The task force, co-chaired by California Reps. Jay Obernolte and Ted Lieu, was established in February and tasked with producing this report. It complements related federal efforts, like the Department of Homeland Security’s task force and that of the National Institute of Standards and Technology.
The report released Tuesday, which Lieu described as “only the first step,” outlines guiding principles, 66 key findings, and 89 recommendations organized into 15 chapters. It is intended to be a tool to help Congress evaluate future policies.
“Collaborating across party lines to find consensus is not easy, and that is especially true for something as far-reaching and complex as AI,” Lieu said in a statement. “Despite the wide spectrum of political views of members on our task force, we created a report that reflects our shared vision for a future where we protect people and champion American innovation.”
The report first offers several guiding principles to act as considerations informing high-level policy: identify AI issue novelty, promote AI innovation, protect against AI risks and harms, empower government with AI, affirm the use of a sectoral regulatory structure, take an incremental approach, and keep humans at the center of AI policy.
In the first principle, the report states that policymakers can avoid duplication by considering whether issues raised by AI have precedent in existing laws. Some experts have previously argued this, explaining existing privacy and non-discrimination laws can often be applied to AI technologies.
The report’s 15 chapters represent different areas of focus for AI issues and innovation, each of which includes findings and recommendations. The report focus areas are government use; federal pre-emption of state law; data privacy; national security; research, development and standards; civil rights and civil liberties; education and workforce; intellectual property; content authenticity; open and closed systems; energy usage and data centers; small business; agriculture; health care; and financial services.
On government use, the report advises the federal government to support and adopt AI standards to govern use, reduce administrative burden for AI use, improve systems’ cybersecurity, encourage supportive data governance strategies, and understand and support government workforce AI needs.
Its second chapter argues federal legislation pre-empts state AI laws, which can help the federal government accomplish its AI policy goals and address a fragmented policy landscape across states.
On data privacy, the report advises promoting secure access to data and taking a tech-neutral approach to privacy laws.
AI is a critical component of national security, the report posits, and a technology being used by U.S. adversaries; it recommends congressional oversight, more AI training at the Department of Defense, and continued oversight over autonomous weapon policies. International cooperation on AI in military contexts should be supported, according to the report.

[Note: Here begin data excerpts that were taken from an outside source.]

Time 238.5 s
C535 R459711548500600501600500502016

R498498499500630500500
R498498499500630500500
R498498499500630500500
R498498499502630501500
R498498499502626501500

AI’s impact on different industries and support for research and development deserve continued monitoring, it advises; public-private partnerships are projected to be a key component of this. Small-business research on AI, the report says, should also be supported.
Improper AI use can violate civil rights laws, the report acknowledges, though its writers indicate human oversight can help identify and mitigate this risk. They also recommend agencies be transparent about AI in decision-making and take action to protect against the use of AI in decision-making where it has the potential for discriminatory outcomes.
When considering education and workforce needs, the report argues more resources for AI literacy are needed, and recommends support for the National Science Foundation in its development of curriculum. Existing workforce development programs, it finds, may need to be re-evaluated to address AI skilling needs.
The report recommends clarification on intellectual property regulations and action to counter increasing negative impacts of AI deepfakes.
In a similar vein, its content authenticity chapter explores how content produced by generative AI systems can be authenticated, arguing no such single technical solution exists right now. The report recommends a risk-based approach, ensuring victims of harmful content of this nature have tools to address the harm.
The report supports open AI models, with continued monitoring of their risks.
AI technology currently uses significant energy, even in the most advanced models, which creates a security risk around grid resilience and environmental impact concerns. The report recommends new standards and metrics for communicating energy use, and greater exploration of its role in energy-efficiency initiatives.
For small businesses, AI literacy and the resources to use the tools may be lacking; efforts to support small businesses' AI literacy and adoption should be considered, the report finds.
In agriculture, the report acknowledges the potential for enhanced productivity and resource management, noting the lack of reliable network connectivity as an impediment.
AI can be used in health care to speed drug development and clinical diagnosis but, per the report, its use should be safe and transparent and use a risk-management approach to AI adoption, to prevent disparate health outcomes.
The report finds AI can be transformative for and expand access to financial services, but its adoption should be responsible and protect consumers. A principles-based regulatory approach will allow flexibility and ensure regulations do not hinder adoption by small businesses.
More information on the task force's findings can be found in the report, which Obernolte referred to in a statement as “an essential tool” for AI policymaking.